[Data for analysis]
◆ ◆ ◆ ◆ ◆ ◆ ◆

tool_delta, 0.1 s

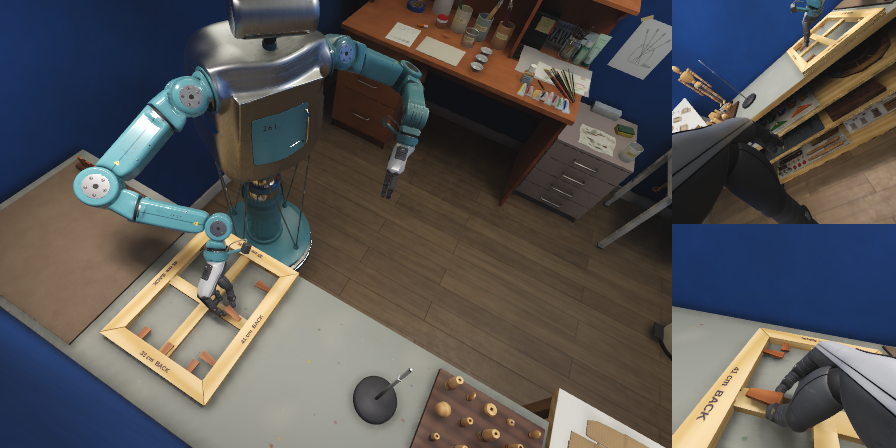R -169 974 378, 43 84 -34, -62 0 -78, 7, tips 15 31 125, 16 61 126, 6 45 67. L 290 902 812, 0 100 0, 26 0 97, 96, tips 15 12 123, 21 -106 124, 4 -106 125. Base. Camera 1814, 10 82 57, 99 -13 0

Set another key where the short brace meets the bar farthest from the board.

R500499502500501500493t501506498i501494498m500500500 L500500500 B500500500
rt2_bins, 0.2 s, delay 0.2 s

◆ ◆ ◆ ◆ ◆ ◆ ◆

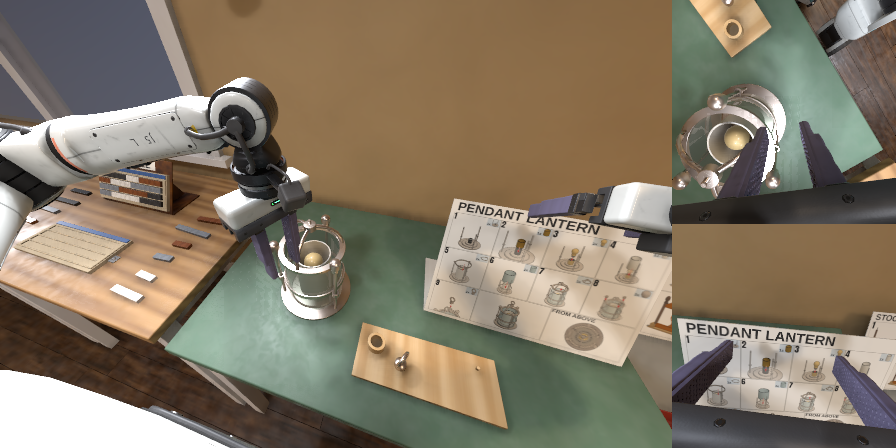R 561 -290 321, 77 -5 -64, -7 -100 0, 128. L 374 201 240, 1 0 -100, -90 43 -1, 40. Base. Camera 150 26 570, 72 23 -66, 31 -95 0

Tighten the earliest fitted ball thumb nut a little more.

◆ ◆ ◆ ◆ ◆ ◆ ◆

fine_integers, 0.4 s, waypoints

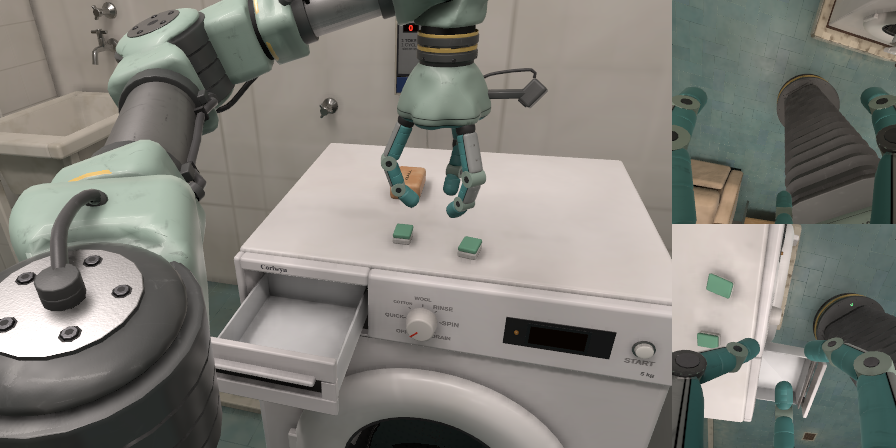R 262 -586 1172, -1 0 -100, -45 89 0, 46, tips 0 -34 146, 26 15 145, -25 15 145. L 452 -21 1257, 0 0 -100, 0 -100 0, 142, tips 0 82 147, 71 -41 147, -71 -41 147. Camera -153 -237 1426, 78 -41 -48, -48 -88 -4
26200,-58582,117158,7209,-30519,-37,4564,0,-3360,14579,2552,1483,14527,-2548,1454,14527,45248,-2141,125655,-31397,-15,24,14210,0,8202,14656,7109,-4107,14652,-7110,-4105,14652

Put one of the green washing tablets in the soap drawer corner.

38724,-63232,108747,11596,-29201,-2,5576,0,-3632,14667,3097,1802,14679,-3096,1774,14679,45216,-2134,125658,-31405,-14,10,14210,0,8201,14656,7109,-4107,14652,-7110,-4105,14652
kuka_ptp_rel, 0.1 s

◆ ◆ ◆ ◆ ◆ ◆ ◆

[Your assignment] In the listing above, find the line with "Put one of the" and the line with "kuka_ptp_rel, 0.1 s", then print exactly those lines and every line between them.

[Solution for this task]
Put one of the green washing tablets in the soap drawer corner.

38724,-63232,108747,11596,-29201,-2,5576,0,-3632,14667,3097,1802,14679,-3096,1774,14679,45216,-2134,125658,-31405,-14,10,14210,0,8201,14656,7109,-4107,14652,-7110,-4105,14652
kuka_ptp_rel, 0.1 s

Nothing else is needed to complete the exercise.